The Connected Enterprise

The ultimate goal of connected data is the 'connected enterprise,' where data freely flows across departmental boundaries, accessible and utilizable by various business units without the traditional silos. This approach emphasizes data's role as a shared asset, enhancing collaboration and decision-making.
Adopting connected data practices, particularly graph databases, positions companies to better manage their data landscapes and derive more value from their information assets. While challenges remain, the potential benefits of a fully connected enterprise are significant, and it is our strong belief that this is the future direction most companies will take.


Key take-aways

Understanding Connected Data:
Connected data involves interlinking data entities with relationships, creating network-like structures that enhance data interconnectivity and flexibility.

Limitations of Relational Databases:
Relational databases struggle with managing complex data interconnections efficiently, making them less suitable for scenarios requiring rich interconnectivity compared to graph databases.

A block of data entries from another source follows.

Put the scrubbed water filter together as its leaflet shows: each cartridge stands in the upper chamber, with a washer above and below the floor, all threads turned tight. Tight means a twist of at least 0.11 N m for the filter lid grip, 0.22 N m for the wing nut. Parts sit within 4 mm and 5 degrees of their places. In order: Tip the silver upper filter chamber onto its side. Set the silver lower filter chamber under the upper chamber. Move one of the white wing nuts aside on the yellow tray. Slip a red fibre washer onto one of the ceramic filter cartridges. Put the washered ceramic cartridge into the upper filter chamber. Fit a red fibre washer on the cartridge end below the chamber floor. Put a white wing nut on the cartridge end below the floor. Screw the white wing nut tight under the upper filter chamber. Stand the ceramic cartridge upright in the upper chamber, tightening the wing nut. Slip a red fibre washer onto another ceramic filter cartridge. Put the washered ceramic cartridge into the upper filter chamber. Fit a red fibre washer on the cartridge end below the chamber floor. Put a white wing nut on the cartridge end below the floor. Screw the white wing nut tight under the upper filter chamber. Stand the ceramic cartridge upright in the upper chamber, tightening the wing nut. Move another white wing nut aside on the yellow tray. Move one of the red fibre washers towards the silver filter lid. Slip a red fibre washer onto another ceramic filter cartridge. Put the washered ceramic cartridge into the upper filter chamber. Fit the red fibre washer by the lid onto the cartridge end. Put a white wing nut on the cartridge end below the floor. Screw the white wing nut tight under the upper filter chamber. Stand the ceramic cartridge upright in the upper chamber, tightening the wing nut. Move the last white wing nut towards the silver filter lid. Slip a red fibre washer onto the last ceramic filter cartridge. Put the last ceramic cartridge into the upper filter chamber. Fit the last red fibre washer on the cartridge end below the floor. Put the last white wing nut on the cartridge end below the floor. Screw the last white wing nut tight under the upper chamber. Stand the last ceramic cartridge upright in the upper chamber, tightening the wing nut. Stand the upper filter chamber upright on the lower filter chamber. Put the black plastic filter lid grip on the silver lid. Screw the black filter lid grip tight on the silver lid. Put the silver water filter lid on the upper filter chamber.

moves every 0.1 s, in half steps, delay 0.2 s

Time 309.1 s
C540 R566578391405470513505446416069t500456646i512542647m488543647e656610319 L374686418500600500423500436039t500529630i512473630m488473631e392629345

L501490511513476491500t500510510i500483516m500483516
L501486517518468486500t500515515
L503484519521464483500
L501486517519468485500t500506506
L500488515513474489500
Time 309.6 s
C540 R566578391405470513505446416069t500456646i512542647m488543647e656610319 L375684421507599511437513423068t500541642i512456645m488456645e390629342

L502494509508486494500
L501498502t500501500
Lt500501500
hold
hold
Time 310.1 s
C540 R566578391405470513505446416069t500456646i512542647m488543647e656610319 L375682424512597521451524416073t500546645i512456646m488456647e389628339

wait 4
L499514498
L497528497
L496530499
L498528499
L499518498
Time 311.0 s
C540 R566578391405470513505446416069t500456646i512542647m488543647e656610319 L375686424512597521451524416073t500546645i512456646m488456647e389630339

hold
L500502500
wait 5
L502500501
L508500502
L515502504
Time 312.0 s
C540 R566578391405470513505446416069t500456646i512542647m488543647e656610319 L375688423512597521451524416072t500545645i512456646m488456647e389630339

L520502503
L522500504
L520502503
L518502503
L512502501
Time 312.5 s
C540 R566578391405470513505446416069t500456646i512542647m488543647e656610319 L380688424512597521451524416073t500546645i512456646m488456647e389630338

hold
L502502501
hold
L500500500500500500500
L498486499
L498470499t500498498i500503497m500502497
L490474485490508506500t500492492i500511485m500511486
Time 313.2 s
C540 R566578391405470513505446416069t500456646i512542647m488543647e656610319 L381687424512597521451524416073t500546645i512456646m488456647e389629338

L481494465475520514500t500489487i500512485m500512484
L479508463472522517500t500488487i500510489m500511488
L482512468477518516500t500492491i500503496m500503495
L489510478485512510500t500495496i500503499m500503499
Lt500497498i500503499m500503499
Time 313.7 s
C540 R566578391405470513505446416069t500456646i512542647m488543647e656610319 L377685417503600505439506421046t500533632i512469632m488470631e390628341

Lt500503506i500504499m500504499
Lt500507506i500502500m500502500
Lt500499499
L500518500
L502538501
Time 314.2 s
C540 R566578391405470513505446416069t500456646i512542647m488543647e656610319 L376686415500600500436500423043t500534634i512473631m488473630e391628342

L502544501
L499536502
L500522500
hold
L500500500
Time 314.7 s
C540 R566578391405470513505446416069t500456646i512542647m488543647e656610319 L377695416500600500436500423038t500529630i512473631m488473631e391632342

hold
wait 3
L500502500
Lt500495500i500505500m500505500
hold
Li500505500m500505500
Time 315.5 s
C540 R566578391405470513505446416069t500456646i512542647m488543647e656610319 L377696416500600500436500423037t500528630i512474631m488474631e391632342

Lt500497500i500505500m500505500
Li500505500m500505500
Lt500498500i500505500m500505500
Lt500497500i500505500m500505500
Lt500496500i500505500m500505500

Challenges in Adopting Connected Data:
Despite its advantages, the adoption of graph databases faces challenges, including perceived complexity, significant data model shifts, and the need for a mindset change.

AI, ML, and Connected Data:
The suitability of graph versus relational databases for AI and ML applications depends on the specific data and tasks, with graph databases excelling in scenarios where relationships are crucial.

The Connected Enterprise:
The ultimate goal of connected data is to create a connected enterprise where data flows freely across departmental boundaries, enhancing collaboration and decision-making.

Future Outlook:
Adopting connected data practices, particularly through graph databases, positions companies to better manage their data landscapes and derive more value from their information assets, indicating a future trend towards connected enterprises.